European Equivalent of GB 44497-2024

While there is no direct European equivalent to GB 44497-2024, EU Regulation 2019/2144 requires event data recorders (EDRs) to capture crash-related data. Unlike GB 44497, which records vehicle status, environment, and driver interactions during automated driving, EDRs focus on accident analysis. UNECE R157, which governs Automated Lane Keeping Systems (ALKS), includes some data storage requirements but is limited to specific automation functions.This makes GB 44497 broader in scope, while European regulations prioritize crash forensics – which ultimately makes sense given the comparatively low adoption of autonomous driving in the EU.

Relevance for Testing

With GB 44497-2024, manufacturers need a structured approach to validate data recording mechanisms. They also must make sure that this data is encrypted and protected against unauthorized access. HydraVision provides test cases that verify compliance with recording requirements, ensuring that all relevant data is captured, stored securely, and available for regulatory review.
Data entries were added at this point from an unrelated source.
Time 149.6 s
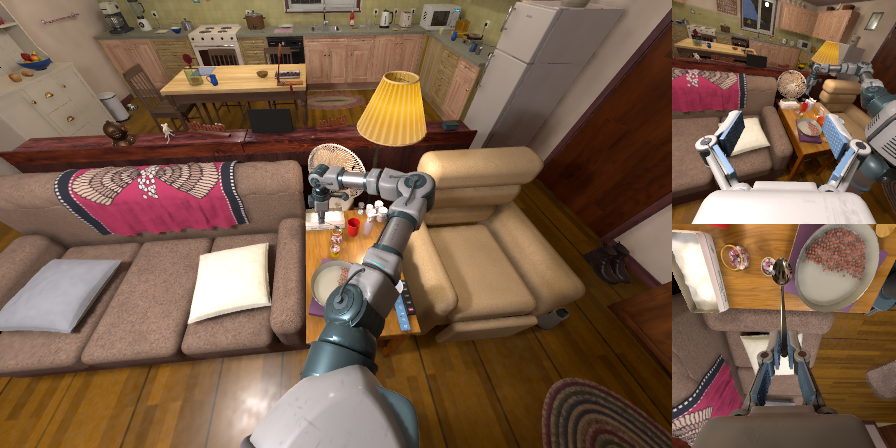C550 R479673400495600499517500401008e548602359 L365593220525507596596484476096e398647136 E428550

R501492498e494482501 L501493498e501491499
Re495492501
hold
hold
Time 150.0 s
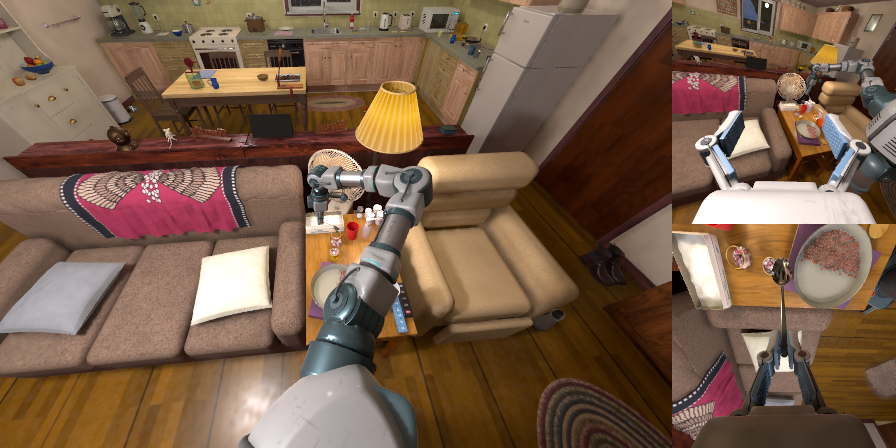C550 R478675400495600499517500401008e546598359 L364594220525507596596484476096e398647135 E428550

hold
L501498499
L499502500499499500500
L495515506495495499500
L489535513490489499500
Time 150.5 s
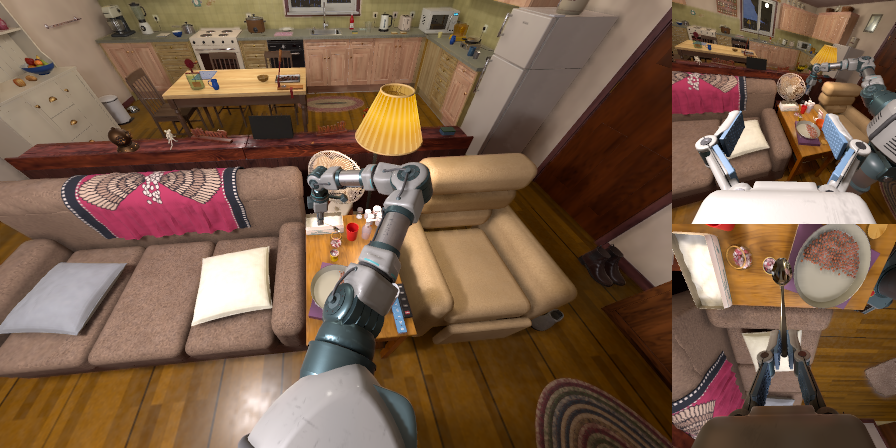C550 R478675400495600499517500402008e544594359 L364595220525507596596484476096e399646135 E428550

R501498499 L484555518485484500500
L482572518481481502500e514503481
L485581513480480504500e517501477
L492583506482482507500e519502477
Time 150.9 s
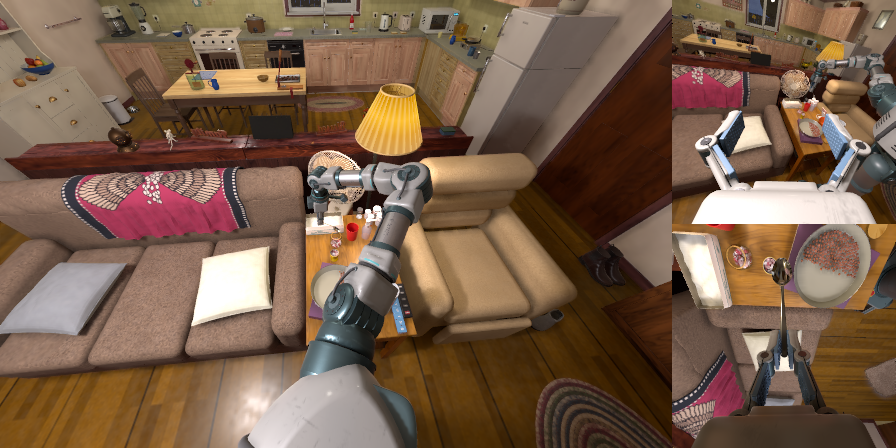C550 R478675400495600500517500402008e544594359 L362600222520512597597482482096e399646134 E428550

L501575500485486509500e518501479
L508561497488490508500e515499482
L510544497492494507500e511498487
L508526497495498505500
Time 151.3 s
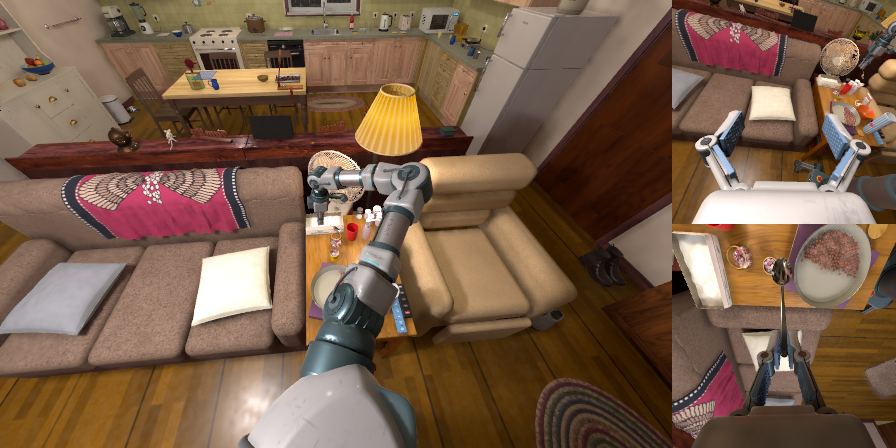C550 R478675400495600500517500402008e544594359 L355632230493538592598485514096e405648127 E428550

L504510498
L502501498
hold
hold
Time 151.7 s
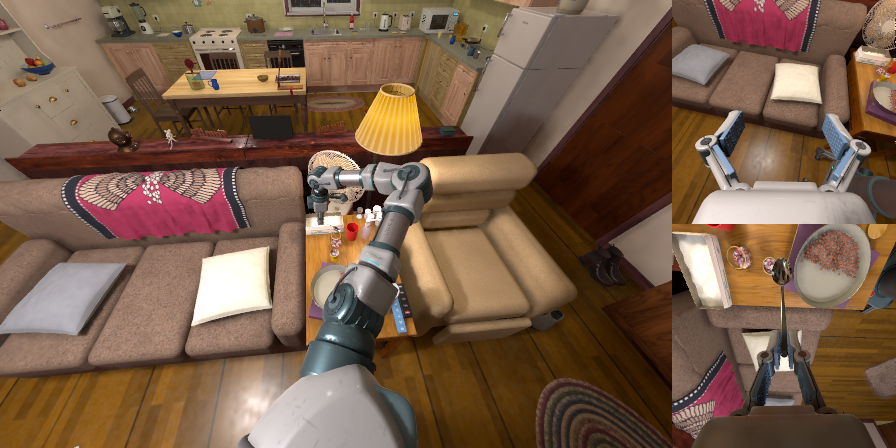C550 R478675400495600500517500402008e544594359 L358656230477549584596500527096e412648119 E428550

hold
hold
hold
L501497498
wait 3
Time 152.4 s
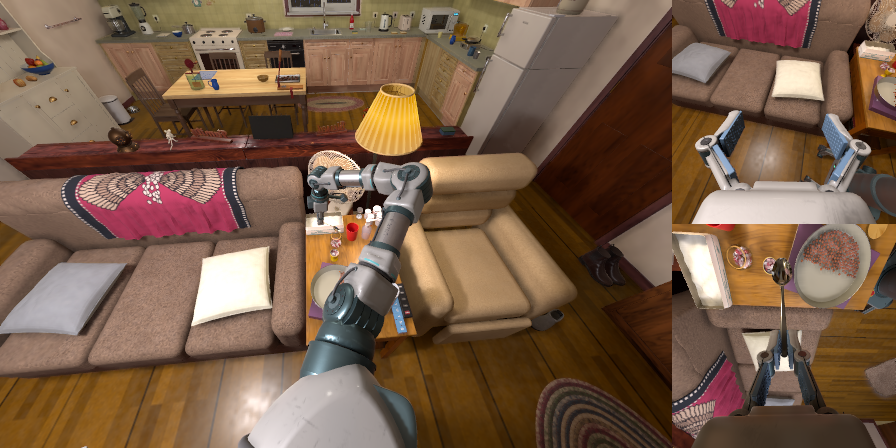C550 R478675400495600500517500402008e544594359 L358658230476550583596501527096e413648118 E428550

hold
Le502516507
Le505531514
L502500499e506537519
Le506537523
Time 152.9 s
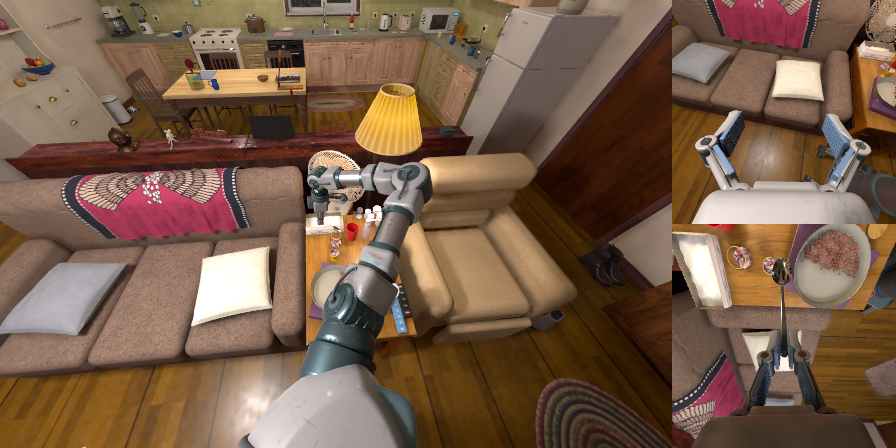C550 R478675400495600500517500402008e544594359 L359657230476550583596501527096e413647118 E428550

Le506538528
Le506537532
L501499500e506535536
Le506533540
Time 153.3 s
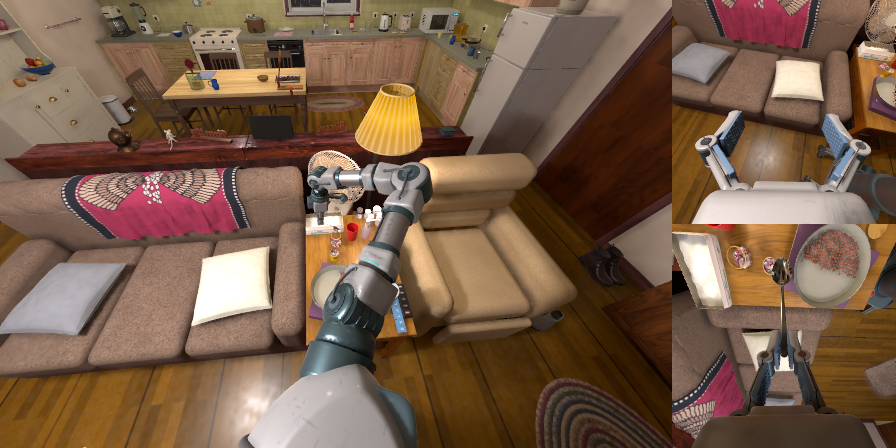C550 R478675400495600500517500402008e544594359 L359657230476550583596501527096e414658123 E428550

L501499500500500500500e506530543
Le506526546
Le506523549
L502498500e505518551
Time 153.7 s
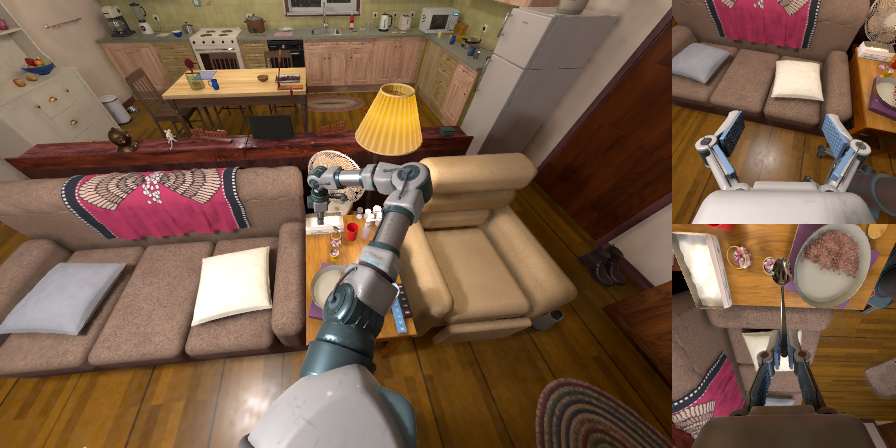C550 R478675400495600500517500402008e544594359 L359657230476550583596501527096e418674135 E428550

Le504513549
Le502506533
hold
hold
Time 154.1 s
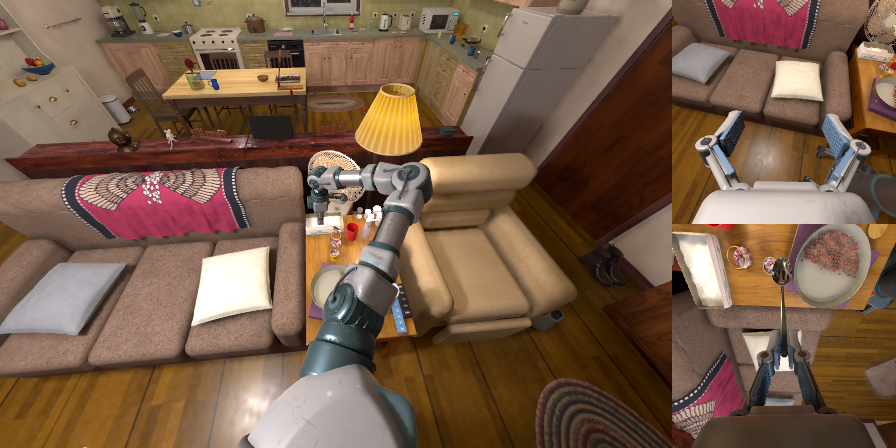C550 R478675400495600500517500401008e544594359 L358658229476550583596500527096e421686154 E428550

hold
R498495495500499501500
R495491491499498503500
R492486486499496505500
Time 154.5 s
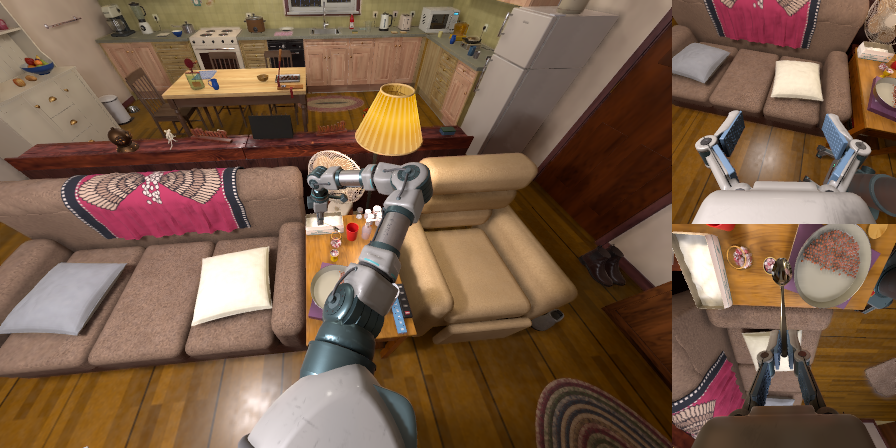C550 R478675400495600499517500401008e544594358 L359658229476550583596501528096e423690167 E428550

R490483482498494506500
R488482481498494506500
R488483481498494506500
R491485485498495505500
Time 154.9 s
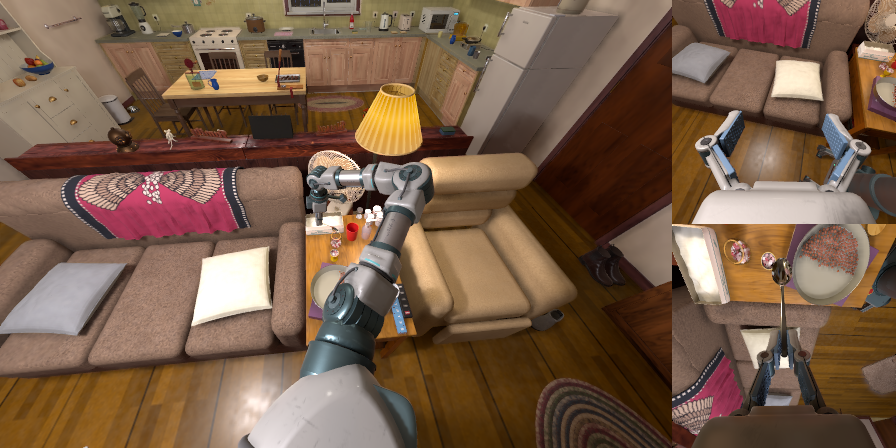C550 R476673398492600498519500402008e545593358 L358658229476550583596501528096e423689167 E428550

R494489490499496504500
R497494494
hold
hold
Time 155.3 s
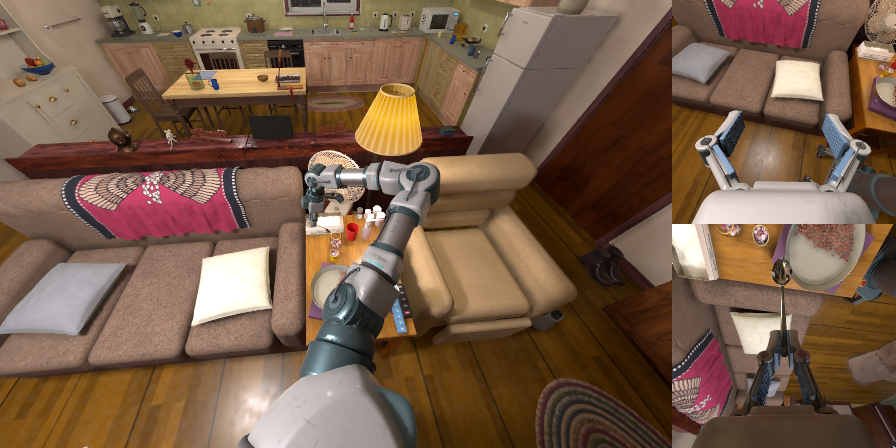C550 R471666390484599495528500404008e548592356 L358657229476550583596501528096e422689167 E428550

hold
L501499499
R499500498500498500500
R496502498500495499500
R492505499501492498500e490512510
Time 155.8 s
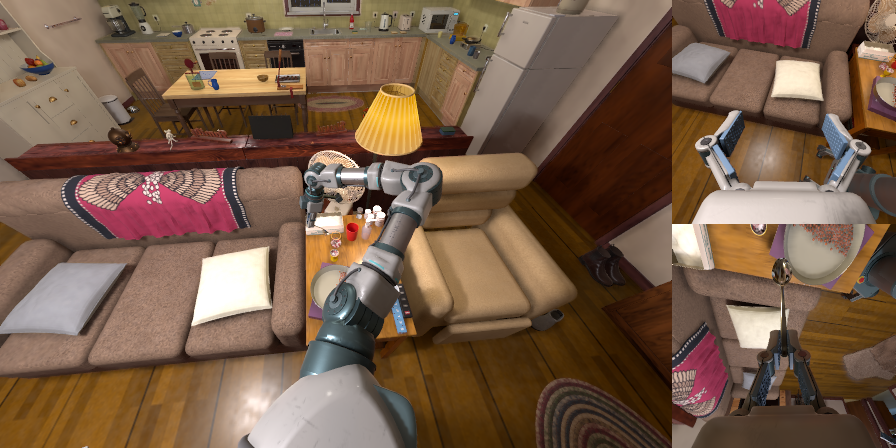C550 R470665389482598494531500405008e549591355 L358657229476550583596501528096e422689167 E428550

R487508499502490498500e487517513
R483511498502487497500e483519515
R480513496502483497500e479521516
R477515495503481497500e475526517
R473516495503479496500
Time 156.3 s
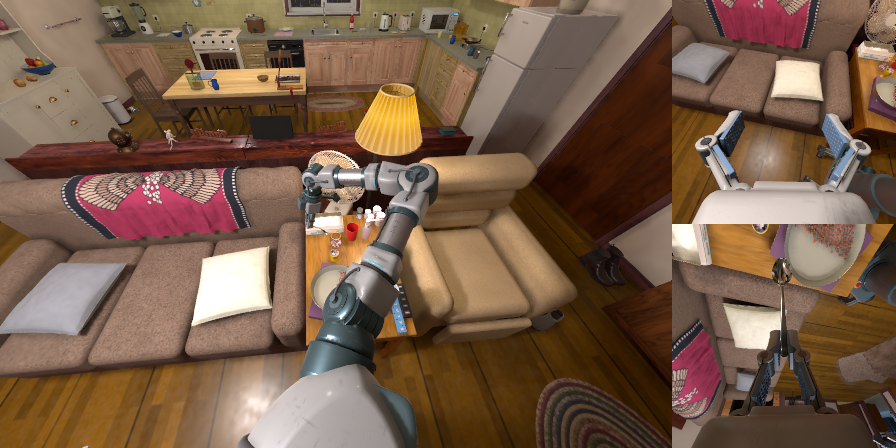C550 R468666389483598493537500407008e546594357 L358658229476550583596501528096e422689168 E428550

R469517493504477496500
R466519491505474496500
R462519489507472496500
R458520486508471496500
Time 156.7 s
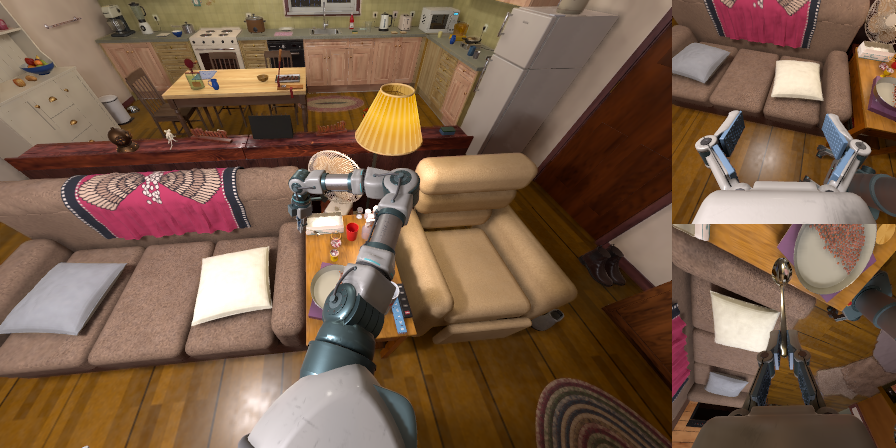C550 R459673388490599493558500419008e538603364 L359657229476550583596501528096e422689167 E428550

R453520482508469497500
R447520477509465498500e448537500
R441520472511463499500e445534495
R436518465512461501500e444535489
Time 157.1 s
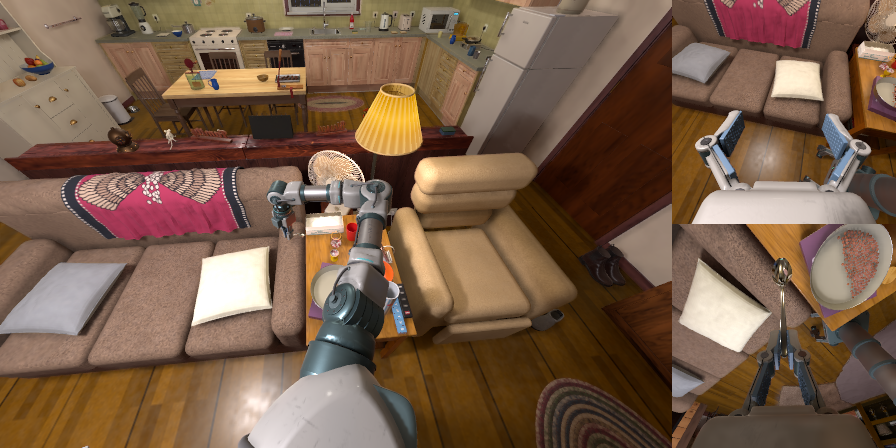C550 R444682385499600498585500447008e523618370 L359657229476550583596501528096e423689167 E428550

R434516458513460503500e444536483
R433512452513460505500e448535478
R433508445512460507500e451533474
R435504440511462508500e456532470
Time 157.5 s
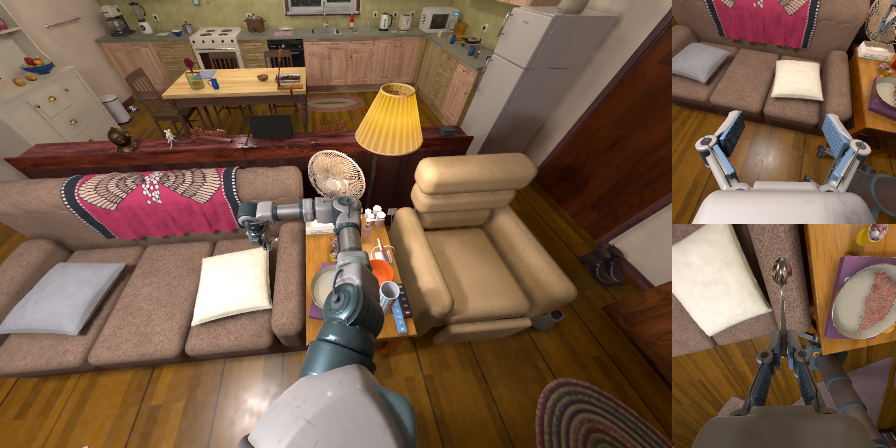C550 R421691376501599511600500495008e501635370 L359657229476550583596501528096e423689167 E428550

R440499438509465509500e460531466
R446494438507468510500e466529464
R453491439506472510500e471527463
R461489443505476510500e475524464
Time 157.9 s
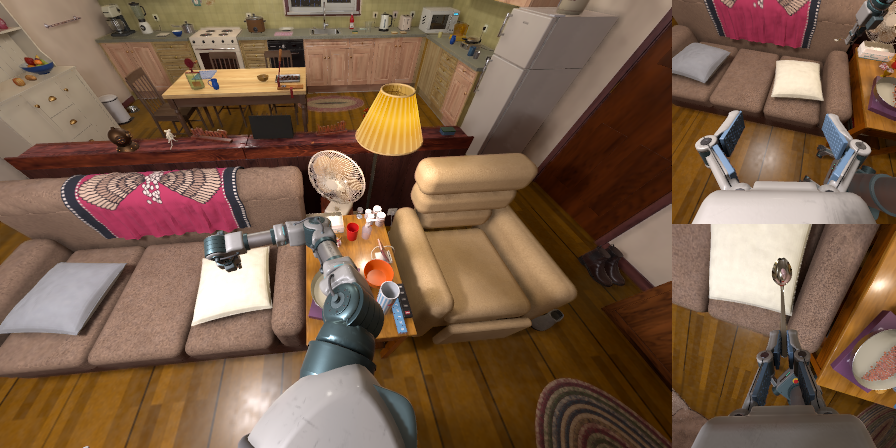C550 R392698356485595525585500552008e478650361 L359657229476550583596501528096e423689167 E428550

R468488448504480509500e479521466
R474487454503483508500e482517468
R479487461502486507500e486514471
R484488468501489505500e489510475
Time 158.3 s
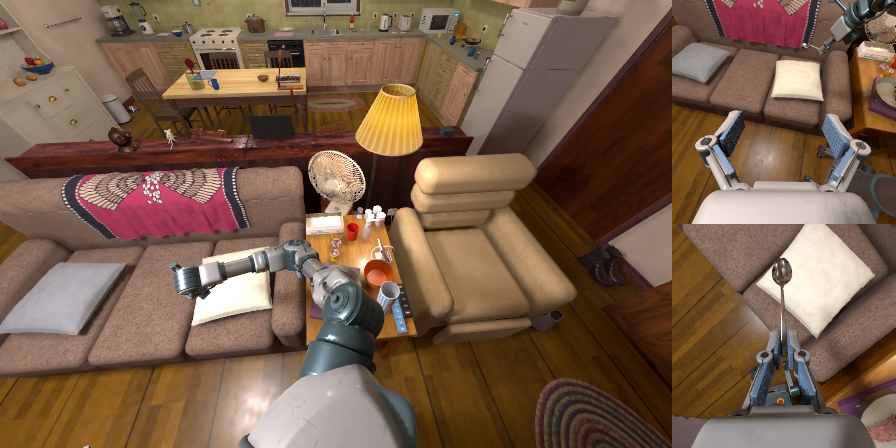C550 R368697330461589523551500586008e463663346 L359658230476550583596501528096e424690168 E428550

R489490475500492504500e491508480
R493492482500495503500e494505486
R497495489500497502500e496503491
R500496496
Conclusion: How HydraVision Makes GB Compliance Easier

Adapting to GB 44495, GB 44496, and GB 44497 can seem overwhelming. However, HydraVision significantly reduces the complexity of compliance by offering:

✔ Predefined test cases mapped to the GB standards: Instead of building a validation strategy from scratch, companies can use HydraVision’s test case templates as a structured starting point.
✔ Scalable test case adaptation: Each test case template comes with a tag as well as a detailed description and references to the relevant GB paragraph, making it easy to adjust our templates to OEM-specific needs.
✔ A strong foundation for new regulations: If you’re unsure where to start, HydraVision provides a solid testing base that simplifies your entry into GB compliance.

By leveraging HydraVision’s test case templates and the adaptable framework, companies can ensure compliance with the latest standards while minimizing resource-intensive test development. Whether you need cybersecurity validation, software update verification, or automated driving data recording tests—HydraVision is the best and fastest solution to get you there.